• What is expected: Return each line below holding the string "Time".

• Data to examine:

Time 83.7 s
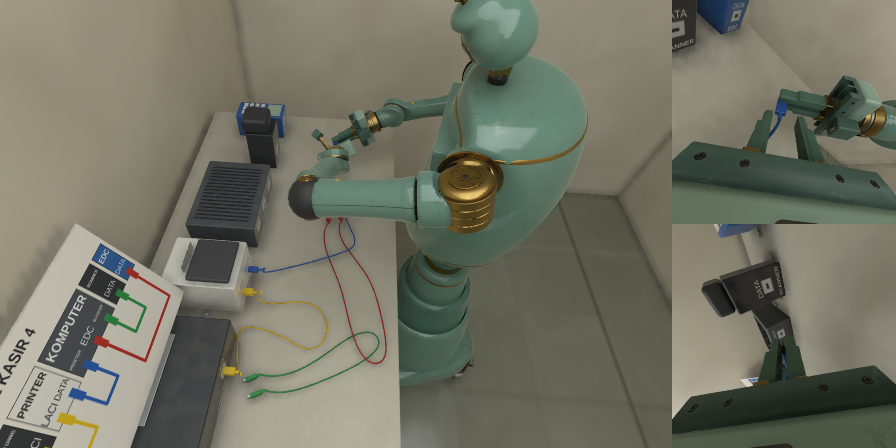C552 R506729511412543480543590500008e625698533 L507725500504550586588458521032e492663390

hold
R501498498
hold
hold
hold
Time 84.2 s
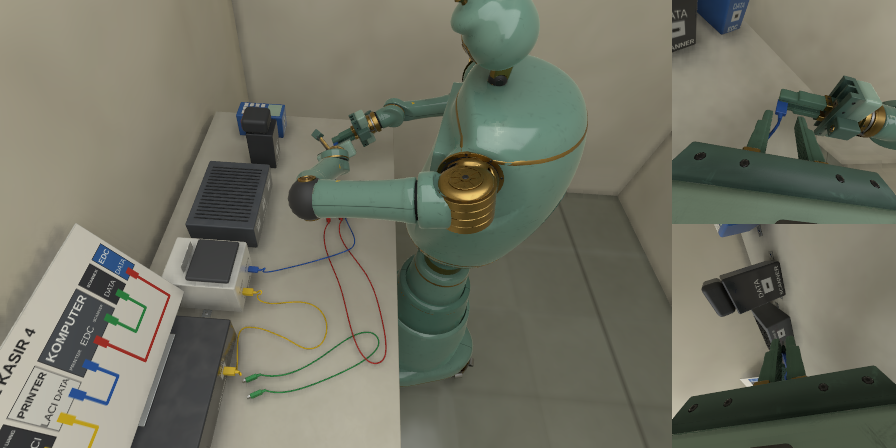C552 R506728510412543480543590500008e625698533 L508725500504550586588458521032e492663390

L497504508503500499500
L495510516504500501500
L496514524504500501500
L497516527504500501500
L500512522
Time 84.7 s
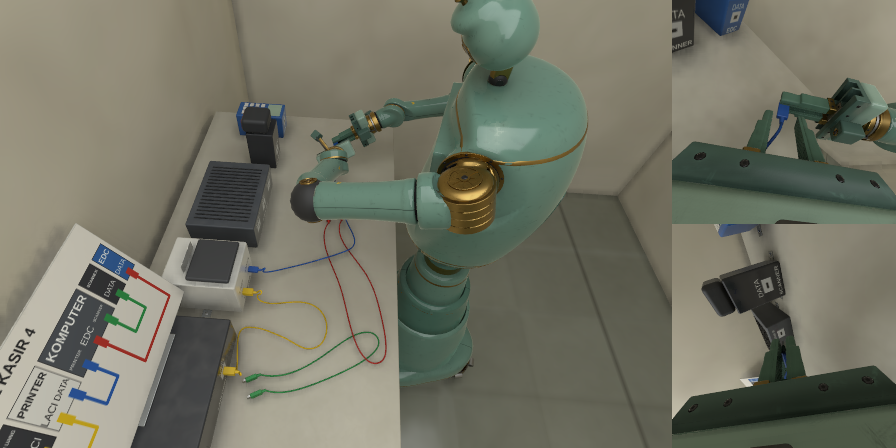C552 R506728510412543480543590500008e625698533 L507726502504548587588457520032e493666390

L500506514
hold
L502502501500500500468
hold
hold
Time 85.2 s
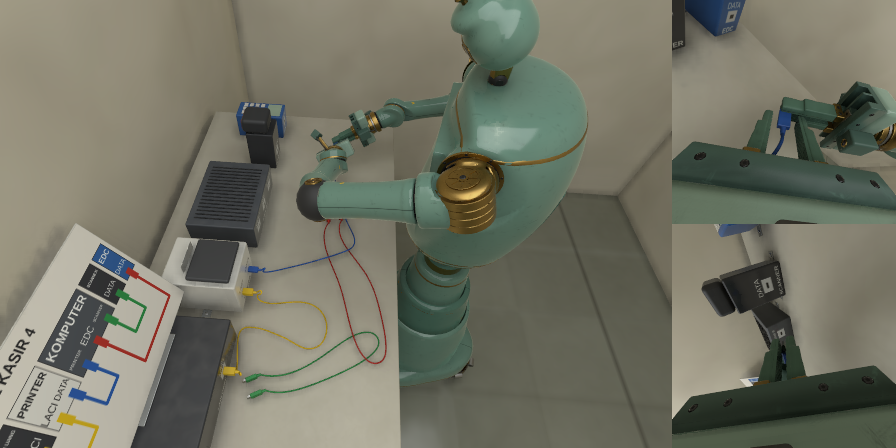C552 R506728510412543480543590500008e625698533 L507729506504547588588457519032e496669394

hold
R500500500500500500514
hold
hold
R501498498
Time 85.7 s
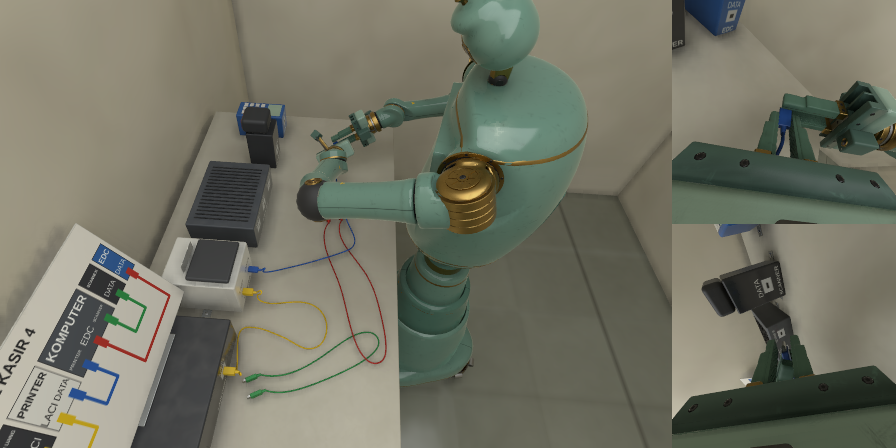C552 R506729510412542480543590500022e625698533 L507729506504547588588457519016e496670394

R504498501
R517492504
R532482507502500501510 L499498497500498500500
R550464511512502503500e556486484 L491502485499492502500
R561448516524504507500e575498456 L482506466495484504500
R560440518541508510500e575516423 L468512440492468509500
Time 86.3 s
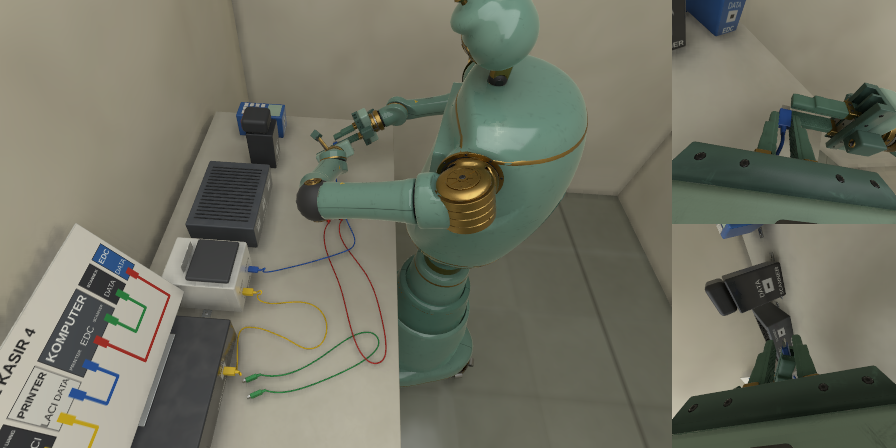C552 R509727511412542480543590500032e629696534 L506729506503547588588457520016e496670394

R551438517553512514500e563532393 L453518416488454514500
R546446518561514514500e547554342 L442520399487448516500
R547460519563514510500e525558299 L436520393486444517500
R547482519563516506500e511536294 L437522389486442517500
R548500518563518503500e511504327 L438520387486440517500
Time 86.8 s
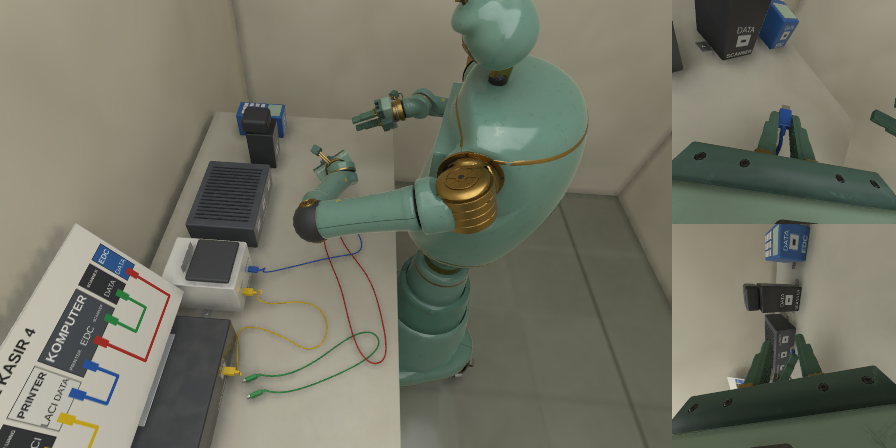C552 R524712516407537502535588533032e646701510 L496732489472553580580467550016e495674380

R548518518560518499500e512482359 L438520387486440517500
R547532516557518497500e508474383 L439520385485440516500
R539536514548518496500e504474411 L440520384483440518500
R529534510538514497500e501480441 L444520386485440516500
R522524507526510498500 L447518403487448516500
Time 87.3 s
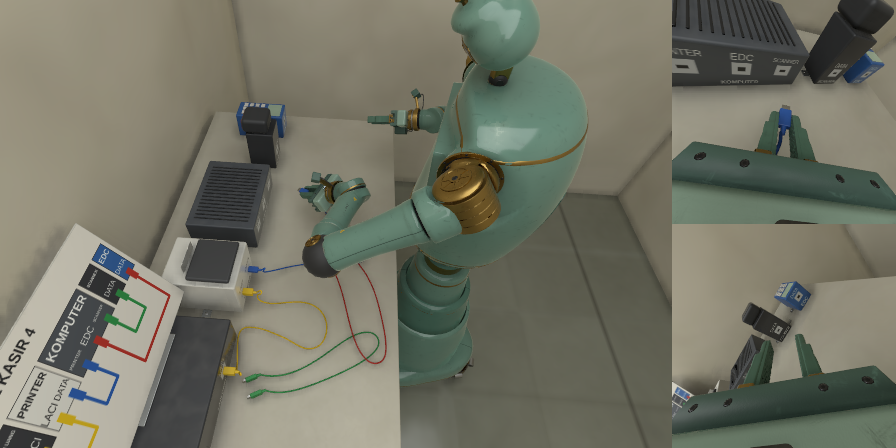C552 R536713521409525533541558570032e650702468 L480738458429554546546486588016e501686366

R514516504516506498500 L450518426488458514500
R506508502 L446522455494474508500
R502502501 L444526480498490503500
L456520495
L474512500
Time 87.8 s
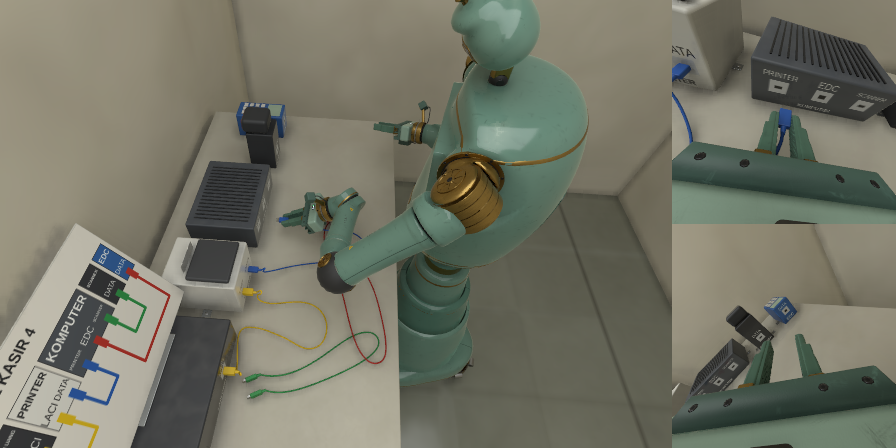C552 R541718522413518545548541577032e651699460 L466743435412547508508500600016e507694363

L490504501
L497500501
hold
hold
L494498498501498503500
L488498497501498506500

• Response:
Time 83.7 s
Time 84.2 s
Time 84.7 s
Time 85.2 s
Time 85.7 s
Time 86.3 s
Time 86.8 s
Time 87.3 s
Time 87.8 s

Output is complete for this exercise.